На это никто не ответил ни слова.
— Без французов мы умрем — падем со славой, с блеском, как Брут и Кассий в сражении при Филиппах, но умрем в отчаянии, сомневаясь в справедливости Провидения, говоря себе: «Доблесть — это пустой звук!» Умрем с еще более страшной мыслью, что вместе с нами гибнет Республика. С французами мы победим — и Республика будет спасена!
— Значит, французы храбрее нас? — воскликнул Мантонне.
— Нет, генерал, никто не храбрее ни вас, ни меня, никто не храбрее Чирилло, который слушает меня сейчас и уже дважды одобрил мою речь; и, когда придет наш час, я надеюсь, мы докажем, что никто лучше нас не умеет смотреть в глаза смерти.
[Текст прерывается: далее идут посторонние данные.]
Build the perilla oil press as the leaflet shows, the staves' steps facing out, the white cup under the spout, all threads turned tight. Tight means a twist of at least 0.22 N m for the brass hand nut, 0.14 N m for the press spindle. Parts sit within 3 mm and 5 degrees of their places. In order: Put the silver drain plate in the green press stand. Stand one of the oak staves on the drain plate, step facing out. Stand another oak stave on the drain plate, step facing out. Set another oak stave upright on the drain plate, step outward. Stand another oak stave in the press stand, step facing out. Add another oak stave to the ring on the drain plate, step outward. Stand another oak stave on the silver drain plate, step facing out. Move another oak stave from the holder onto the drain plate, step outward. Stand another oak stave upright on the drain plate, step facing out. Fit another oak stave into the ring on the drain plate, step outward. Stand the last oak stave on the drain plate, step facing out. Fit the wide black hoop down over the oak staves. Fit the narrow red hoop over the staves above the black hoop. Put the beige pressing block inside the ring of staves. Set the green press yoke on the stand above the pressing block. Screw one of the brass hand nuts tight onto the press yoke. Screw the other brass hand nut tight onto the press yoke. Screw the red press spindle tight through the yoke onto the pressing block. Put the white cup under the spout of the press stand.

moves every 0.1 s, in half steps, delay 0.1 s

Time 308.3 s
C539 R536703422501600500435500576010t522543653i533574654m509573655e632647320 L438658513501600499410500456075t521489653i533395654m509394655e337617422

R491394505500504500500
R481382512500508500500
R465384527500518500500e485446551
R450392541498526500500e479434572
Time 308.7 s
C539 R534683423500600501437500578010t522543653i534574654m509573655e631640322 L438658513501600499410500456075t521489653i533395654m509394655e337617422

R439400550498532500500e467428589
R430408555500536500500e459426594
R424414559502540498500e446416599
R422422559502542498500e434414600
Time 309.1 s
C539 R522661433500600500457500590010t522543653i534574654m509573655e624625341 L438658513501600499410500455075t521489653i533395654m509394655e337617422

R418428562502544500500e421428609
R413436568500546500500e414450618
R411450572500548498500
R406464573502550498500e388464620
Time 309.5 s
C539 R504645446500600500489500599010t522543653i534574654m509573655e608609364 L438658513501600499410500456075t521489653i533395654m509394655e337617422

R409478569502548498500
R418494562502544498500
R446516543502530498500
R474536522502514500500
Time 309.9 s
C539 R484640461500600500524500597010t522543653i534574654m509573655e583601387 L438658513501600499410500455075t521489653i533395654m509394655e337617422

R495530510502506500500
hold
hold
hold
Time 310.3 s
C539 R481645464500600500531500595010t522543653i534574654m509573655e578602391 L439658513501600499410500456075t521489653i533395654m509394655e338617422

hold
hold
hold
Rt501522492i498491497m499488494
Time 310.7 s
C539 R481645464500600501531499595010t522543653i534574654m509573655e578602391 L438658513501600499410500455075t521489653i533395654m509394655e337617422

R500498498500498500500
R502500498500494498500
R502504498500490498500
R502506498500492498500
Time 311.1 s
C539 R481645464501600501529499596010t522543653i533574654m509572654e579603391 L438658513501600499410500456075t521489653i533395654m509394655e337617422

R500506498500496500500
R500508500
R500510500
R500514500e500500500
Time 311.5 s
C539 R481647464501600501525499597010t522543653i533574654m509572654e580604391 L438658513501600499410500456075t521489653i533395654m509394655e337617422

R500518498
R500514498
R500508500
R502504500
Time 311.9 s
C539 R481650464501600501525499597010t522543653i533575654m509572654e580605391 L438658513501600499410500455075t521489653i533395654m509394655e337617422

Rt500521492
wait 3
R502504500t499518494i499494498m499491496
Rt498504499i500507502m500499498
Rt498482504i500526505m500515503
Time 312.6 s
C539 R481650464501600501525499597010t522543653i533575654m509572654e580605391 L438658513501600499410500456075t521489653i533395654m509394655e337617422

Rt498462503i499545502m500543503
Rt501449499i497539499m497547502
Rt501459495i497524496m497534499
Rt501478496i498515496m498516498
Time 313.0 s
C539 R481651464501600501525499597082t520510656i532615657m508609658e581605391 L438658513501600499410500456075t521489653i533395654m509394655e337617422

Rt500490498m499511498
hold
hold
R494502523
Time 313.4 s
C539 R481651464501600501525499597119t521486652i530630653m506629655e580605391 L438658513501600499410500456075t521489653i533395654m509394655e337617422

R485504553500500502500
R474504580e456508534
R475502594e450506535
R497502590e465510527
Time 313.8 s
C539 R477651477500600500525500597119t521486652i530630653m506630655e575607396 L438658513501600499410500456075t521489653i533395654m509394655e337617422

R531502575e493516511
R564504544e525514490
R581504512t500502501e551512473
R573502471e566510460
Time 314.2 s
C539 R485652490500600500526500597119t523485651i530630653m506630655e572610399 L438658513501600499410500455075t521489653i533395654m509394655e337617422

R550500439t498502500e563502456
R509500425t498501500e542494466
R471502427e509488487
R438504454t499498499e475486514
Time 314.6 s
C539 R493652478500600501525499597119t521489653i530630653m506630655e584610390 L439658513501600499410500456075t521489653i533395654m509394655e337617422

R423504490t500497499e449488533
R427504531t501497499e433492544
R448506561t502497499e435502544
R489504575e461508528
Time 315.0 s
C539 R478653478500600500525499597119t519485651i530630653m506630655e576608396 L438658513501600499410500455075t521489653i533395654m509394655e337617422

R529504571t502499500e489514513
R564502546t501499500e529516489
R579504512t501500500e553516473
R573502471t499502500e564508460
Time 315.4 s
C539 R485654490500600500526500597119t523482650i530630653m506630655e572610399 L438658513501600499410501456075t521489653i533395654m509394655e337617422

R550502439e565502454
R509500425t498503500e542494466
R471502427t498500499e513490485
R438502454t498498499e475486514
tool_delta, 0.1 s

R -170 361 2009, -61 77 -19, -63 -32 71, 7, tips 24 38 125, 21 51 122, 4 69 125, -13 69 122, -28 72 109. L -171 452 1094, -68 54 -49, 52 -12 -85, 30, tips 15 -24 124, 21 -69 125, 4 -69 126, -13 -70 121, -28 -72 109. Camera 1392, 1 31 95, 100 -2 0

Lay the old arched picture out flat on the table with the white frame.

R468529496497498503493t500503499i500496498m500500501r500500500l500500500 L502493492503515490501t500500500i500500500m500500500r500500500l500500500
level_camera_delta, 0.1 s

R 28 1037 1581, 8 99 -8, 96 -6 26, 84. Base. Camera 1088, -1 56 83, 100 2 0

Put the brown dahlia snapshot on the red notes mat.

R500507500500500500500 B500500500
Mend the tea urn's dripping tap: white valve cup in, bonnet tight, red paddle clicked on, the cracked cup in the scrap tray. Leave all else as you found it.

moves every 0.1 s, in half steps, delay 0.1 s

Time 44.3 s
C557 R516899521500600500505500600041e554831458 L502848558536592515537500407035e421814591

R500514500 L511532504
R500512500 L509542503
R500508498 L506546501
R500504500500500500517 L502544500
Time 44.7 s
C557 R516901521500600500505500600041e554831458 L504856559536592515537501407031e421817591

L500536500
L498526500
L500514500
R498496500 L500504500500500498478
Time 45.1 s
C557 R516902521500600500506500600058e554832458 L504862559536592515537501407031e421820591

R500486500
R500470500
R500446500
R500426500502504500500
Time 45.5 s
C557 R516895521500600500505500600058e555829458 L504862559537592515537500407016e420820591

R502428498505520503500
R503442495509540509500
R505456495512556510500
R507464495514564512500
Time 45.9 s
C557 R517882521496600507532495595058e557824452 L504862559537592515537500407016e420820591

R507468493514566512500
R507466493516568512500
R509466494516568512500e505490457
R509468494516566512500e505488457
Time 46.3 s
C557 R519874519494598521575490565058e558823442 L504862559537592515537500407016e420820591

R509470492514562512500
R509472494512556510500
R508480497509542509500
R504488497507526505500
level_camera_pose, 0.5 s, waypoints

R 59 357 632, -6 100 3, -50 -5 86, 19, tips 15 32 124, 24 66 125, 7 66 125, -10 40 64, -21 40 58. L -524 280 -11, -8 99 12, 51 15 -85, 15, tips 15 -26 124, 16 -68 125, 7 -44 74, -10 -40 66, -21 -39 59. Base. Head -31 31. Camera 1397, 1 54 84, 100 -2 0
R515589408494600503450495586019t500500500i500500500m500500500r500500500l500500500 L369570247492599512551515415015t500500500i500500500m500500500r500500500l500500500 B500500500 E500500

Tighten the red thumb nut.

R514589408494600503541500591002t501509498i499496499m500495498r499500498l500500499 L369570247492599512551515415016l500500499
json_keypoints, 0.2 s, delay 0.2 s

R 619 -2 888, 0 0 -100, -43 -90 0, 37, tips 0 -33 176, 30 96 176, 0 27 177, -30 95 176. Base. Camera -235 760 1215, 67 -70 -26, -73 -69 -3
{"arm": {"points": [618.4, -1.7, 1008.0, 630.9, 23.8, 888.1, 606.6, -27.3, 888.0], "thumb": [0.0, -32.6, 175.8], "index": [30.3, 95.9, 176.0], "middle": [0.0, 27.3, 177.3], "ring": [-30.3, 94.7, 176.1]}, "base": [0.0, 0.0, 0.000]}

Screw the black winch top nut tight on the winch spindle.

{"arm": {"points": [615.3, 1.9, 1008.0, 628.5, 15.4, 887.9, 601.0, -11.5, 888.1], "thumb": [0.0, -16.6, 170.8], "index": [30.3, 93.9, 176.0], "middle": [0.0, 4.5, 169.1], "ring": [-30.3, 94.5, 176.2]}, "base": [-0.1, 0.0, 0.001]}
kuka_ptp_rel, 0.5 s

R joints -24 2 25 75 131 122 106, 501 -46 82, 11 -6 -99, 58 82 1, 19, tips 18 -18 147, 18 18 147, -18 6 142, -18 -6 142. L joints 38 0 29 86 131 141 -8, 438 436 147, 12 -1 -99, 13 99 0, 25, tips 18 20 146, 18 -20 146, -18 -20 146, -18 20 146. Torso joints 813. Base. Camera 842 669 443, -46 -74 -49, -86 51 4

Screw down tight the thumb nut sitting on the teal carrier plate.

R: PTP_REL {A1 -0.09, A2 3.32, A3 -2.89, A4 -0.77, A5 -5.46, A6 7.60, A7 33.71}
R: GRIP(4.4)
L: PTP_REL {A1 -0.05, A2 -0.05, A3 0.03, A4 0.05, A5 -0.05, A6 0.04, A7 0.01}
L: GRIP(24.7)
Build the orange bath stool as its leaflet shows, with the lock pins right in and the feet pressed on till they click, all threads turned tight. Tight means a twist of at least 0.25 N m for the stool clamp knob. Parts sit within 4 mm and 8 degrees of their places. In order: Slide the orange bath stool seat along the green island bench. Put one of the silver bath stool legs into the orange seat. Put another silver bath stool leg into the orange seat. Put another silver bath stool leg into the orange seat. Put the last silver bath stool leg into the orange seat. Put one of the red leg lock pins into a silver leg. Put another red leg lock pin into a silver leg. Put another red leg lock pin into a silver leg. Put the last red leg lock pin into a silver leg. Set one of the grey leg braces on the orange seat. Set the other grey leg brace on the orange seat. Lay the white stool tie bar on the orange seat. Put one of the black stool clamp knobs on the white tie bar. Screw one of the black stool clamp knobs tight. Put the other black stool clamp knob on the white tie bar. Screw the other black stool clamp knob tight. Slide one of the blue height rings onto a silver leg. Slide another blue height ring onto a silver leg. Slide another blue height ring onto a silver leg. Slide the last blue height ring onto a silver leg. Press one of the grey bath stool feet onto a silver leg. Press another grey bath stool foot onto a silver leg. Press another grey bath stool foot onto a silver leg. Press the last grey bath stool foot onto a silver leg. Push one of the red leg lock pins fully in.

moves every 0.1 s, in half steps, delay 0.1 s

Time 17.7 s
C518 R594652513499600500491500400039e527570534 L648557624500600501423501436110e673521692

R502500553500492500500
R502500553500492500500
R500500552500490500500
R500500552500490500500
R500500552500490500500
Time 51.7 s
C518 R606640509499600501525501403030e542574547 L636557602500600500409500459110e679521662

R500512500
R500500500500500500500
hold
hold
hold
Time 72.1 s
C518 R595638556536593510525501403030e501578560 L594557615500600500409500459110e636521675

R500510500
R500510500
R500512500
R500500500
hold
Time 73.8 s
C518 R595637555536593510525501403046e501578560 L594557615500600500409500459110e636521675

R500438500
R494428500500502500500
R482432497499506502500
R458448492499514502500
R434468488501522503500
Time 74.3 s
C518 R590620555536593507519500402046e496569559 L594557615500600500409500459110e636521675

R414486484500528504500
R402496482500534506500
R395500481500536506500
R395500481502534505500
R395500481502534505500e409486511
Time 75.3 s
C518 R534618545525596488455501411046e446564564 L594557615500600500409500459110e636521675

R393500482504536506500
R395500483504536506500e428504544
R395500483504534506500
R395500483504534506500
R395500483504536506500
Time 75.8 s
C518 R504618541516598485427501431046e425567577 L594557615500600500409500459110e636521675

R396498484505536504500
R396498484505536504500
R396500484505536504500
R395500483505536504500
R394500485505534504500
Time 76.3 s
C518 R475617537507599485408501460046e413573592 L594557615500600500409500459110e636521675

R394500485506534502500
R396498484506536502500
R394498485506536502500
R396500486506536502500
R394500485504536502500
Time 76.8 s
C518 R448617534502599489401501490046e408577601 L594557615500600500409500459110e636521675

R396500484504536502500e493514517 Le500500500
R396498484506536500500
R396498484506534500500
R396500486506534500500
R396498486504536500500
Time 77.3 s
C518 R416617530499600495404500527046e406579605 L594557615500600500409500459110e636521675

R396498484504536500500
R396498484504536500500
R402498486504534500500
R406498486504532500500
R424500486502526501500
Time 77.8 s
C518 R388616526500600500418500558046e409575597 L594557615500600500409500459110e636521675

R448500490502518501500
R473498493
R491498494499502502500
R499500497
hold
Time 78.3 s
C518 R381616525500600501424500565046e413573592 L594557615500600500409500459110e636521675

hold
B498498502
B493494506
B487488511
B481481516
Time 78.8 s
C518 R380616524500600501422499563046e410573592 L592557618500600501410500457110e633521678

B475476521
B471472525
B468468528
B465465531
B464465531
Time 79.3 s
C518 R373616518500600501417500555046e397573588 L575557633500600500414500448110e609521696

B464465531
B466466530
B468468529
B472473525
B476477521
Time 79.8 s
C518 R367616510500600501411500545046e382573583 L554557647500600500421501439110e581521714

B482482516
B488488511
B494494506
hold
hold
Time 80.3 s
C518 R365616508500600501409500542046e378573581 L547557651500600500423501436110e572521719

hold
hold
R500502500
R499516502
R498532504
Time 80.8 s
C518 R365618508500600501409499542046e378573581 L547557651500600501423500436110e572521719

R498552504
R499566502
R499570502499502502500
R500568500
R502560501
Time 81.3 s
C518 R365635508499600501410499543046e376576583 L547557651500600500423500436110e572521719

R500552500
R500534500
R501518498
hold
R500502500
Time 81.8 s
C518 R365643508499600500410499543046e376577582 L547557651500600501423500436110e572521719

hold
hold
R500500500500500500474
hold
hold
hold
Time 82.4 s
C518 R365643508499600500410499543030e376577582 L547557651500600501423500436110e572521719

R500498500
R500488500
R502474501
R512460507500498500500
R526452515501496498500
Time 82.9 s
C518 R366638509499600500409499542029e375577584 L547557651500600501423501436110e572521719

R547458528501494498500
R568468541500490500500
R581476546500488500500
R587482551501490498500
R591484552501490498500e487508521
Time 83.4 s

Костюшко тоже был храбрецом, но падая, он произнес ужасные слова, справедливость которых доказана тремя разделами: «Finis Poloniae!» He сомневаюсь, что мы тоже, и в первую очередь вы, генерал, падем с историческими словами на устах, но, повторяю, если не ради нас самих, то, по крайней мере, ради наших детей, которым придется начинать всю борьбу сначала, лучше не пасть вовсе.
— Но где же эти французы? — спросил Чирилло.
— Я только что из замка Сант'Эльмо, я виделся с полковником Межаном.
— Вы знаете этого человека? — спросил Мантонне.
— Да. Это негодяй, — спокойно, как всегда, ответил Сальвато. — И потому с ним можно вести переговоры. Он готов продать мне тысячу французов.
— Но у него их всего пятьсот пятьдесят! — вскричал Мантонне.
— Ради Бога, дайте мне закончить, дорогой Мантонне, время дорого, и если бы я мог купить время, как могу купить людей, я бы это сделал. Межан продает мне тысячу французов.
— Мы потерпели страшное поражение, но все-таки можем собрать десять — пятнадцать тысяч человек, — сказал Мантонне. — А вы рассчитываете с тысячью французов сделать то, чего не можете сделать с пятнадцатью тысячами неаполитанцев?
— Я не рассчитываю сделать с тысячью французов то, чего не могу сделать с пятнадцатью тысячами неаполитанцев. Но с пятнадцатью тысячами неаполитанцев и с тысячью французов я добьюсь того, чего не сделаю и с тридцатью тысячами одних неаполитанцев!
— Вы клевещете на нас, Сальвато.
— Боже упаси! Но вот вам пример. Как вы думаете, если бы Макк располагал тысячью человек из старой армии, тысячью бывалых, дисциплинированных, привыкших к победам солдат, таких солдат, как у принца Евгения или у Суворова, — было бы столь поспешным наше бегство, столь позорным наш разгром? Ведь если не умом, то сердцем я сам был на стороне тех неаполитанцев, которые бежали и против которых я сражался! Видите ли, дорогой Мантонне, тысяча французов — это батальон, построенный в каре, а каре — это крепость, которую не может повредить ни артиллерия, ни кавалерия; тысяча французов — это непреодолимая для врага преграда, это стена, за которой храбрые, но непривычные к огню и к дисциплине солдаты могут соединиться и перестроить ряды. Дайте под мою команду двенадцать тысяч неаполитанцев и тысячу французов, и через неделю я приведу к вам кардинала Руффо со связанными руками и ногами.